“It’ll have to do, anyway,” he muttered, and again the pen flew: “I’m not much of a hand at writing letters, as you know, but you must try and read between the lines, and guess at all I would say were we together ... All I will say to you when we meet again.”
That last sentence was rather neat, Micky thought with pride, then a wave of compunction swept through his heart as he remembered the tragedy behind it all, and he finished the page soberly enough: “Ever yours, Raymond Ashton.”
“Damn him!” said Micky under his breath, as he blotted the signature; then he took two ten-pound notes from a drawer in his desk, and, enclosing them in the envelope, sealed and stamped it.

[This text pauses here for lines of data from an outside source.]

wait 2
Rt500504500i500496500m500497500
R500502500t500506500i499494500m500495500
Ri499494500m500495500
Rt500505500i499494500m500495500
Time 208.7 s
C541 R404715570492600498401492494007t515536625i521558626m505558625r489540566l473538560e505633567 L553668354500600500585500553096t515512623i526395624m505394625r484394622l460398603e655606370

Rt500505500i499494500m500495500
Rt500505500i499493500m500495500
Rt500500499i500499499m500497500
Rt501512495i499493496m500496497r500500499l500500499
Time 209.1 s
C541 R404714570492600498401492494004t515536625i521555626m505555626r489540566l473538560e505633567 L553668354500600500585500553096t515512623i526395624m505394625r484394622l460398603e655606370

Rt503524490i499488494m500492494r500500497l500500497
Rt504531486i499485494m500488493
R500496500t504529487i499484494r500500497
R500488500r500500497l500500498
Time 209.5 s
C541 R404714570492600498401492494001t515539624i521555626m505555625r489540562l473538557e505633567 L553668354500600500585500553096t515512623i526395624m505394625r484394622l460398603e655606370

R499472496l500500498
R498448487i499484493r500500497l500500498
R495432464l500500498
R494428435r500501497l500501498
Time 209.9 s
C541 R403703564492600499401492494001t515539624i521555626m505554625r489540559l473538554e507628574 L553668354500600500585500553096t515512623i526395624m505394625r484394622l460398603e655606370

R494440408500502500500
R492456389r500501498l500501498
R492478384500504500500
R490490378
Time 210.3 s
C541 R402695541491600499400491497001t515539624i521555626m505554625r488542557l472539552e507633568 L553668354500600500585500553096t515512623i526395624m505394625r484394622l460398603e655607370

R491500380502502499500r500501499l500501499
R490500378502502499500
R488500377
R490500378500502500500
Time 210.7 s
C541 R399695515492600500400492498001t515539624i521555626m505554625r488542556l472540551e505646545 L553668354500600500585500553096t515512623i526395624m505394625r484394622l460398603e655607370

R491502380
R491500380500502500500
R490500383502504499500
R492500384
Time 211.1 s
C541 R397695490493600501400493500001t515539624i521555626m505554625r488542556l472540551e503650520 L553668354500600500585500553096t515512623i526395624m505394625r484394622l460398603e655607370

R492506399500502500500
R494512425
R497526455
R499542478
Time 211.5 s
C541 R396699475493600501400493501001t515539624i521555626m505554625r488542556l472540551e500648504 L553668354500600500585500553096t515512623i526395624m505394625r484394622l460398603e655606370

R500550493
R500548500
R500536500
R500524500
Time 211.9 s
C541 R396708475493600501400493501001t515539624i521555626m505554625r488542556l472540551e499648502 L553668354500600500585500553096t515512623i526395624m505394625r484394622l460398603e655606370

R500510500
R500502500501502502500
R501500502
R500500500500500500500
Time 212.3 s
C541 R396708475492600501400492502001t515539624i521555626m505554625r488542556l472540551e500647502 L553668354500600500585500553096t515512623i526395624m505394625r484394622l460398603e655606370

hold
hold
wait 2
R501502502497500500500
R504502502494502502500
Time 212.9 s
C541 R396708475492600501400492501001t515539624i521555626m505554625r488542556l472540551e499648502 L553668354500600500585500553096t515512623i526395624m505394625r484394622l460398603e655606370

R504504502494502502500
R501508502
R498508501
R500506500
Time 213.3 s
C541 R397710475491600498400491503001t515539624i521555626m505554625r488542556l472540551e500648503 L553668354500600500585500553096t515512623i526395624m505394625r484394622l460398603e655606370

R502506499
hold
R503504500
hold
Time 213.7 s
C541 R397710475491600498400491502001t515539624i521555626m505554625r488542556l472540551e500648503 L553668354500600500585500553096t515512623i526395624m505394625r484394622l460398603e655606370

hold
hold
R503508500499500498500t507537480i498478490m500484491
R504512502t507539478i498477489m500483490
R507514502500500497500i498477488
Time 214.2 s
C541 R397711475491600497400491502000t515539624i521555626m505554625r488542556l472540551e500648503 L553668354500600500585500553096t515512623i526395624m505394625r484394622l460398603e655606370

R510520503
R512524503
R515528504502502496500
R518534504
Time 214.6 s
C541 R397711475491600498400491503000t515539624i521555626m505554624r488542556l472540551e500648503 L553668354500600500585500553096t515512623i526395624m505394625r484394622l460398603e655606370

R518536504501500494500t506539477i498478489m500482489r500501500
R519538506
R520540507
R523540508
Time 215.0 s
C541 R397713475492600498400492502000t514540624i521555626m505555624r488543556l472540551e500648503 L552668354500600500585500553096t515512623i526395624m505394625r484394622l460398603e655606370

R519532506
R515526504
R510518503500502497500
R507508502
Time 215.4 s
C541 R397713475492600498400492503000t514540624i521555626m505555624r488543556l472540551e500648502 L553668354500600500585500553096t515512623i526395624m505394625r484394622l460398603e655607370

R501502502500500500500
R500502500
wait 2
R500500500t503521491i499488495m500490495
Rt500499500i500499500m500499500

It was half-past one, but Micky climbed into his coat again. He locked Ashton’s letter into his desk, and, taking the one he had written, went quietly down to the street.
The world was sleeping and deserted, and Micky’s footsteps echoed hollowly along the pavement.
“You’re a fool, you know!” he told himself, with a sort of humour. “You’re a bally fool, my boy! It won’t end here, you see if it does.”
But he went on to the pillar-box at the street corner.
When he reached it he stood for a moment with the letter in his hand.
“You’re a fool,” he told himself again hardily. “Micky, my boy, you’re a bally idiot, interfering with what doesn’t concern you––with what doesn’t concern you in the very least.”